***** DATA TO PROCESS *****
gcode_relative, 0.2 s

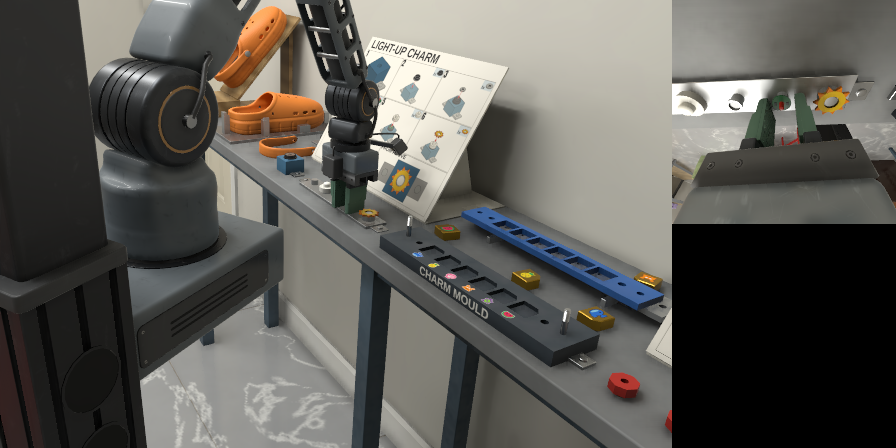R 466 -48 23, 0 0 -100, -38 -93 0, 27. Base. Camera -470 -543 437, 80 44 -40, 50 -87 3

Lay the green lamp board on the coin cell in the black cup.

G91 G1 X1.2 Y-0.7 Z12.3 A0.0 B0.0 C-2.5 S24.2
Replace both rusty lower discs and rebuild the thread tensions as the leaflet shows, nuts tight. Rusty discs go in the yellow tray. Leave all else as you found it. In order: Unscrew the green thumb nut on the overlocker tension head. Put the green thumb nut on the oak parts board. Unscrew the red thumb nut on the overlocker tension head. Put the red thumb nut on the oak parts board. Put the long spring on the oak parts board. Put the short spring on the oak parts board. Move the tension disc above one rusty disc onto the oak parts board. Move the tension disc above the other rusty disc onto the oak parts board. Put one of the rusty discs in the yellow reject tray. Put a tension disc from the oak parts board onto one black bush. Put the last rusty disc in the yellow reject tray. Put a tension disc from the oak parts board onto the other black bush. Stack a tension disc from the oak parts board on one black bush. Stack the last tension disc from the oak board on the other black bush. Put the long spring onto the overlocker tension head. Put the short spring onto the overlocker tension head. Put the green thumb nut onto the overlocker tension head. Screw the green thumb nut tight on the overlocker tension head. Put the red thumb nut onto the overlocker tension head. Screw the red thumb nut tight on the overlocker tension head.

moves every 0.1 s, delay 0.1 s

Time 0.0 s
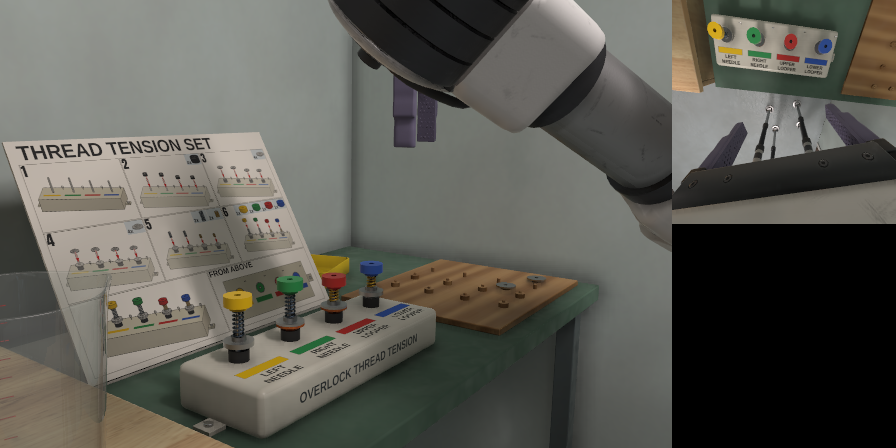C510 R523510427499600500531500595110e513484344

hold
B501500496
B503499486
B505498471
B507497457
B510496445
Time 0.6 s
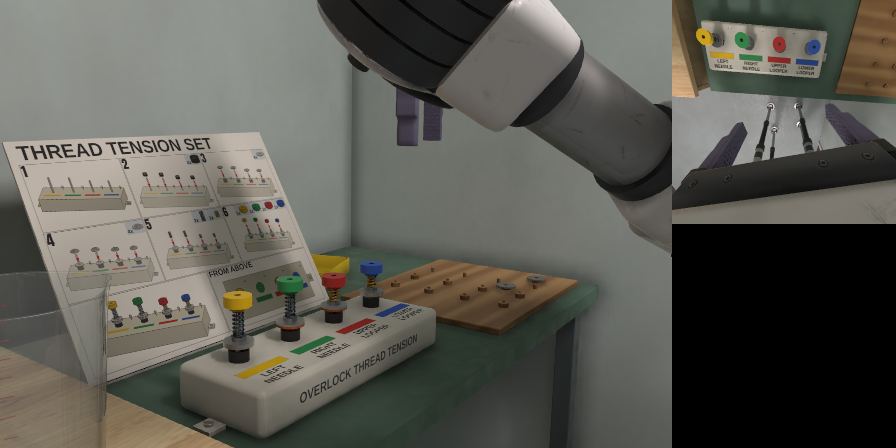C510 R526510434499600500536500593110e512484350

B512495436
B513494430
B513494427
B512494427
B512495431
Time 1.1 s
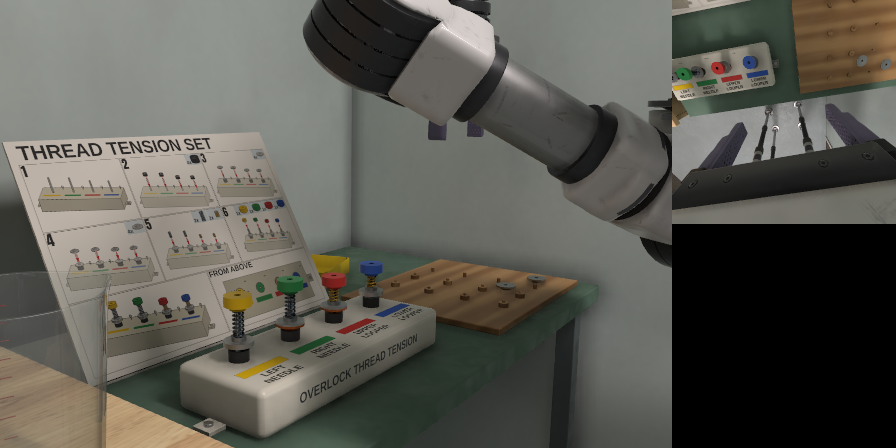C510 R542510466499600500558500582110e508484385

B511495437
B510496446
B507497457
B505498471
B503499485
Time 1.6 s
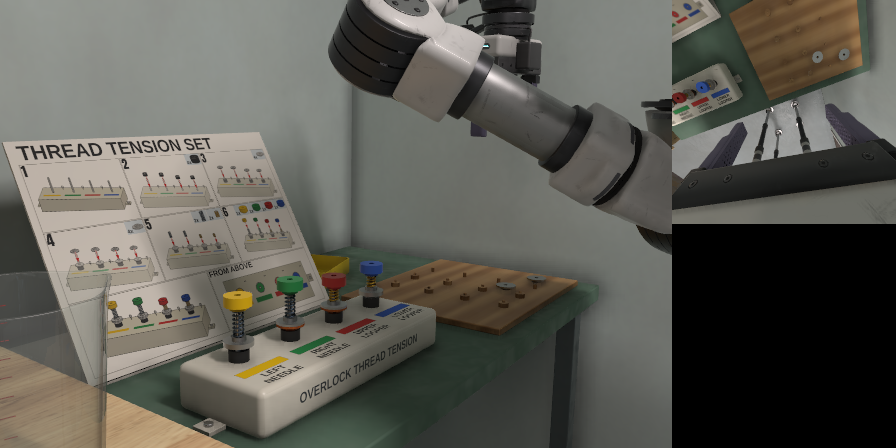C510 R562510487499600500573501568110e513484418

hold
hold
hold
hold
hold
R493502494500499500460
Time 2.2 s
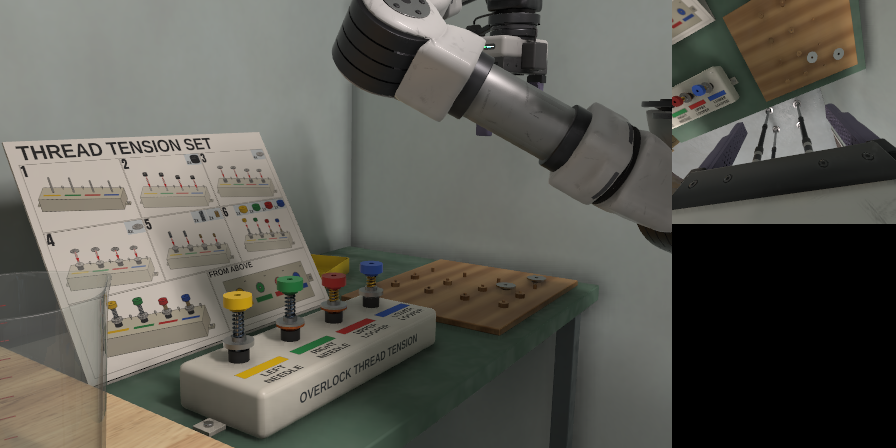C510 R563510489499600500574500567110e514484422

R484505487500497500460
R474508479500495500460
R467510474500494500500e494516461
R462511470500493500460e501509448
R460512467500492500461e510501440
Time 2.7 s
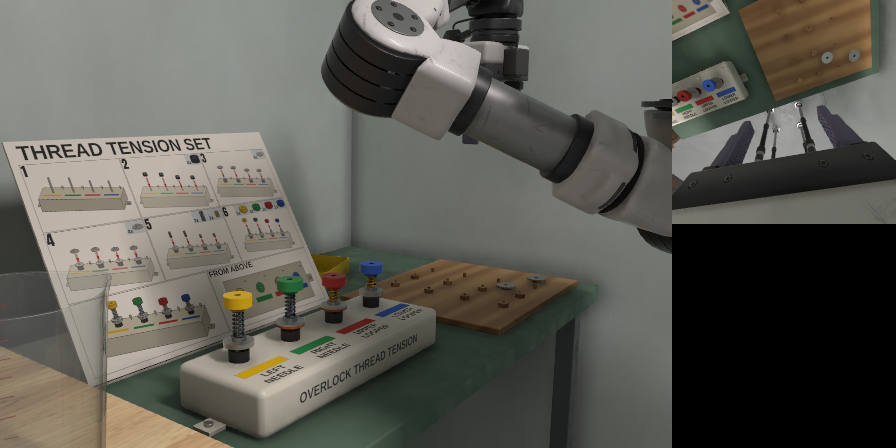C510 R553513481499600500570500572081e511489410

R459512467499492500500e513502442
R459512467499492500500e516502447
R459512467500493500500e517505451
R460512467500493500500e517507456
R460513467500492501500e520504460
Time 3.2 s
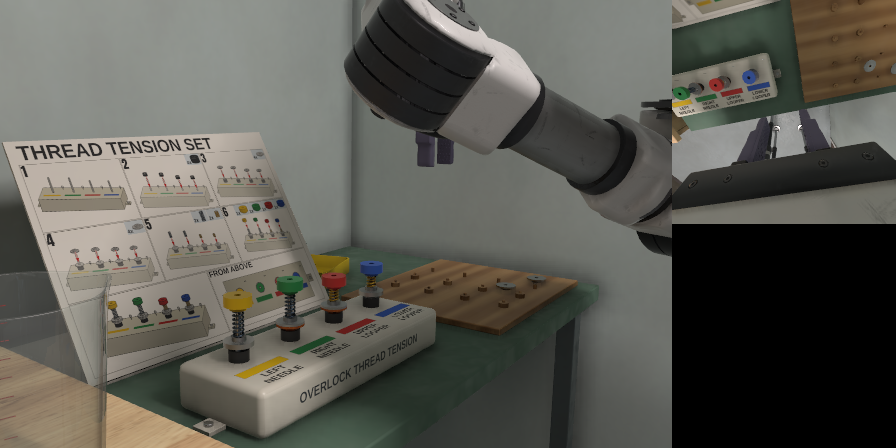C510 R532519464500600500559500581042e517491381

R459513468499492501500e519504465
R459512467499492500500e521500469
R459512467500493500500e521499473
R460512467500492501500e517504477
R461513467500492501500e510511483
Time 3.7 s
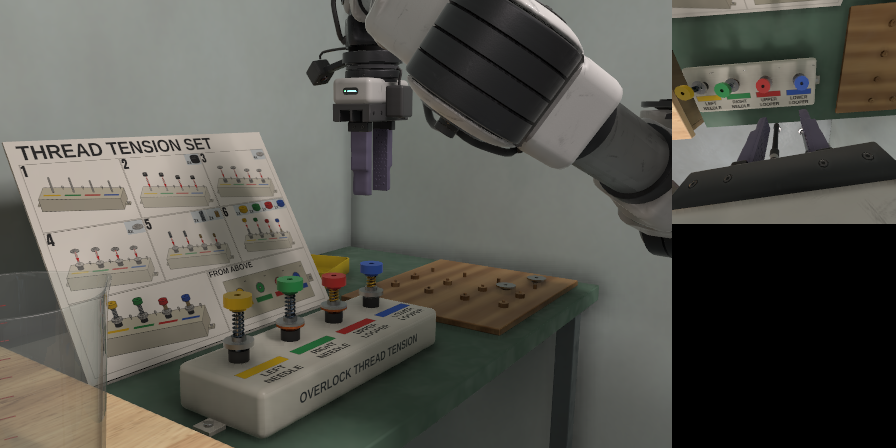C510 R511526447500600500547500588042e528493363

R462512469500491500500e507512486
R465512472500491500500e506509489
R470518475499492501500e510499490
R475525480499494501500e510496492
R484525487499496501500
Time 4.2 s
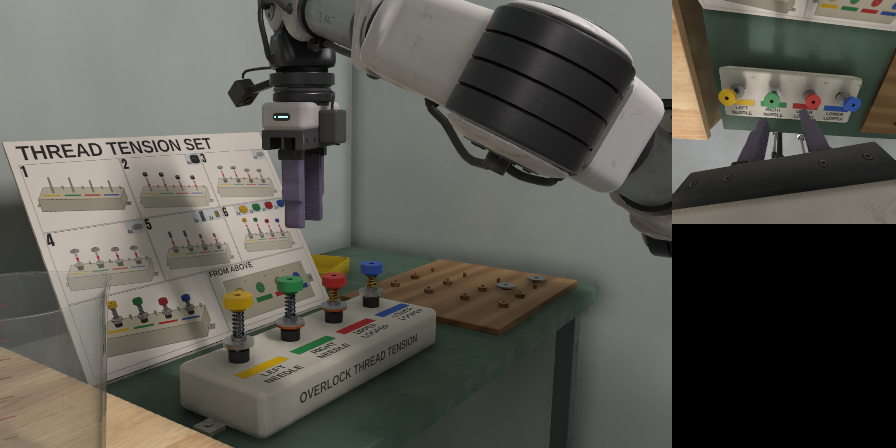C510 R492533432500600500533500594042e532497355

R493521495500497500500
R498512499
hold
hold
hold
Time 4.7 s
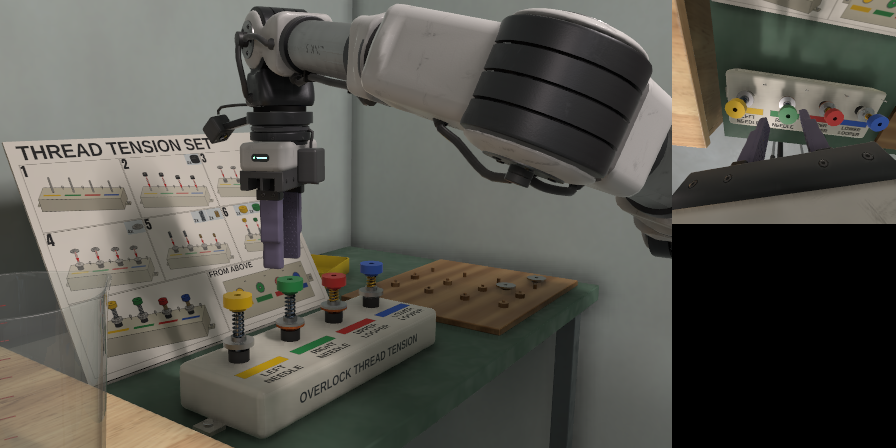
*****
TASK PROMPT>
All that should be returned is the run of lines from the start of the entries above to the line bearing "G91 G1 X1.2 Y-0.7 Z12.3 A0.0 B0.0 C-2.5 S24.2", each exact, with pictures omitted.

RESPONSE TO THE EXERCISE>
gcode_relative, 0.2 s

R 466 -48 23, 0 0 -100, -38 -93 0, 27. Base. Camera -470 -543 437, 80 44 -40, 50 -87 3

Lay the green lamp board on the coin cell in the black cup.

G91 G1 X1.2 Y-0.7 Z12.3 A0.0 B0.0 C-2.5 S24.2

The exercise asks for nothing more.